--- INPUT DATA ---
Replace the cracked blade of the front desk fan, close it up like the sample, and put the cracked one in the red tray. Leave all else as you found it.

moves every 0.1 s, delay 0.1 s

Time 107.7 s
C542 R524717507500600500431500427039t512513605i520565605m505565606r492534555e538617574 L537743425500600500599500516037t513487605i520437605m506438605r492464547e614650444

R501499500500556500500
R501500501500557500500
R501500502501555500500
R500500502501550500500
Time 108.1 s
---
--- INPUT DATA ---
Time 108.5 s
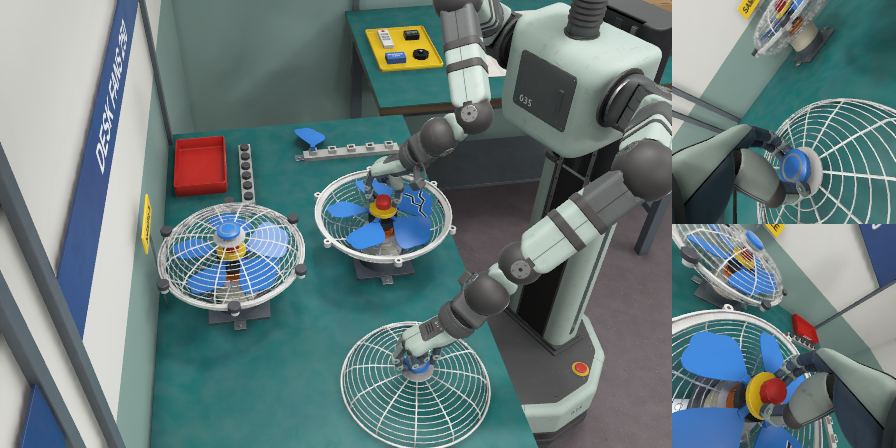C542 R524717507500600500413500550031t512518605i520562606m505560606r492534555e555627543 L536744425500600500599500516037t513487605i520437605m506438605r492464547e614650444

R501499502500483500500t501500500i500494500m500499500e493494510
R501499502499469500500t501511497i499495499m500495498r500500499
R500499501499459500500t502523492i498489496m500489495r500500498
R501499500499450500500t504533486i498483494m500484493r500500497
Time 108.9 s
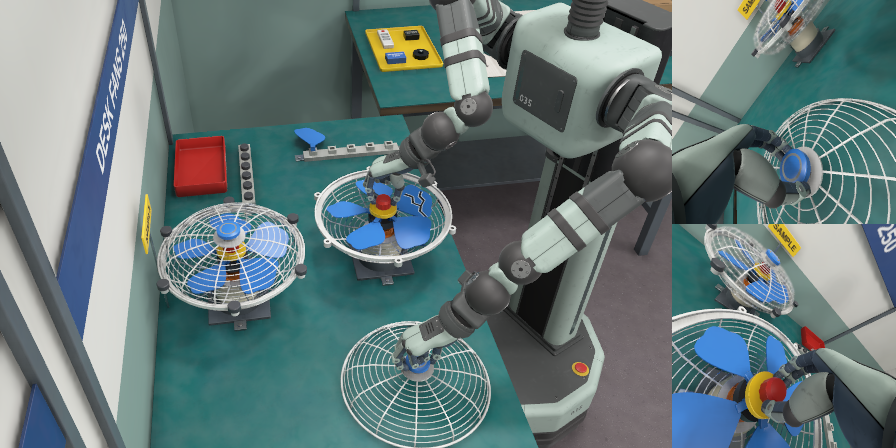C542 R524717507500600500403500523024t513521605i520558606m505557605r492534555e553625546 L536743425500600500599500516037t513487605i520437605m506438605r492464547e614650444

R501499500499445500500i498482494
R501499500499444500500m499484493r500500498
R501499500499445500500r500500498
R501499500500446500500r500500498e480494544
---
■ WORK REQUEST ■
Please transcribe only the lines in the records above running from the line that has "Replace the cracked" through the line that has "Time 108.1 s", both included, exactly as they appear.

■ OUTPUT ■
Replace the cracked blade of the front desk fan, close it up like the sample, and put the cracked one in the red tray. Leave all else as you found it.

moves every 0.1 s, delay 0.1 s

Time 107.7 s
C542 R524717507500600500431500427039t512513605i520565605m505565606r492534555e538617574 L537743425500600500599500516037t513487605i520437605m506438605r492464547e614650444

R501499500500556500500
R501500501500557500500
R501500502501555500500
R500500502501550500500
Time 108.1 s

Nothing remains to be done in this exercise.